Hi and welcome Andre!!
I'm so glad that you found this board and I can assure you that it is a great place to get your thoughts out to people who are wonderful and loving and supportive! I love it here, it's been a great place to come, and as I'm sure you have seen, I'm here quite a bit.
I'm sorry that you're struggling with the consequences of being a long-time ED sufferer! It's not fair that we struggle so much with our ED and then suffer the consequences just when we think we might be getting better! I'm so sorry to hear about your divorce and "relationship" fears as well! That's difficult, and I can relate to you on not wanting to get involved with someone because you are afraid they can't handle your illness! THAT'S WHERE I AM! I have a wonderful man in my life, who I love with all my heart, but I can't let myself get close to him, and as soon as we start to take the "next" step I freak out and push him away. I'm just so afraid that if he ever found out about my ED that he wouldn't be able to handle it and he would leave me. I guess I'm also afraid that if I told him I would be dragging him, unfairly, into MY mess and he doesn't deserve that. Does any of that make sense to you?
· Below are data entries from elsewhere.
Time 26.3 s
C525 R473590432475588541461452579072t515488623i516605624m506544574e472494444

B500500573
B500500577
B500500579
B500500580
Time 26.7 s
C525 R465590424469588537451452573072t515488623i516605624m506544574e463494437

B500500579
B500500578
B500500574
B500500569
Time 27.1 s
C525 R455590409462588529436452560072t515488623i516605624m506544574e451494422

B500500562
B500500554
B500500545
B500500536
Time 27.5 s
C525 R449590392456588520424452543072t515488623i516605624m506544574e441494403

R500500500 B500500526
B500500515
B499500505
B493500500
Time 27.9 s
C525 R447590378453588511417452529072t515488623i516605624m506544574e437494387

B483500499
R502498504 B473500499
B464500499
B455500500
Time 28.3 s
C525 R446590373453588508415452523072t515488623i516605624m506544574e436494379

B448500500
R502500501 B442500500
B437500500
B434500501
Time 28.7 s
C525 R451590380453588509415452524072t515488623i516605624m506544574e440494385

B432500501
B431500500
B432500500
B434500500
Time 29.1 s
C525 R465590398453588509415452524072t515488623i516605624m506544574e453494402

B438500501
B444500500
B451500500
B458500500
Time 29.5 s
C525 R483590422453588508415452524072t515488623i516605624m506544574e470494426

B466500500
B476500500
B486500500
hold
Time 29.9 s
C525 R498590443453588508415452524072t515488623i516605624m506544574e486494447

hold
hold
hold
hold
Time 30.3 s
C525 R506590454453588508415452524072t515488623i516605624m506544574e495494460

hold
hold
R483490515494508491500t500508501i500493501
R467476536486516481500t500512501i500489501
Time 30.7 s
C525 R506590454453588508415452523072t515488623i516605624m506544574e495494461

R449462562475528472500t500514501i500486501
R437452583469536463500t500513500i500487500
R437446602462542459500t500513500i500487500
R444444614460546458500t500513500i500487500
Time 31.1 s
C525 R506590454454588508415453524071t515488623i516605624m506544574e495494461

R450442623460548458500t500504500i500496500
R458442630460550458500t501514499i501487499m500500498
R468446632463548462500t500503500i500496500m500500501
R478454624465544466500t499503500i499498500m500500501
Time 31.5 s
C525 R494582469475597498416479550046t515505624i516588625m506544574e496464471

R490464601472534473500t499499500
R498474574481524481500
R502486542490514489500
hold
I also have many times where I HAVE to purge because it's physically uncomfortable! I didn't know anybody else had that, where it was less of a mental game than it was an actual physical pain game. Wow...it's amazing how everyday I figure out that I'm less and less alone! Thank you for sharing!!
For the record, however, I do not think you will be stuck with this forever!!!!

I am a strong believer (as i'm sure you'll figure out) that EVERYBODY HAS THE POWER TO BEAT THEIR ED!! Don't let it win! Please? Talk to someone, post here, keep reminding yourself that you are beautiful and deserve help! You deserve a life that doesn't contain an ED. It's a long road to recovery, but you can make it. All it takes is one step at a time. Put one foot in front of the other, and you'll be suprised at how far you get! I have faith in everyone here...I have faith in you!!!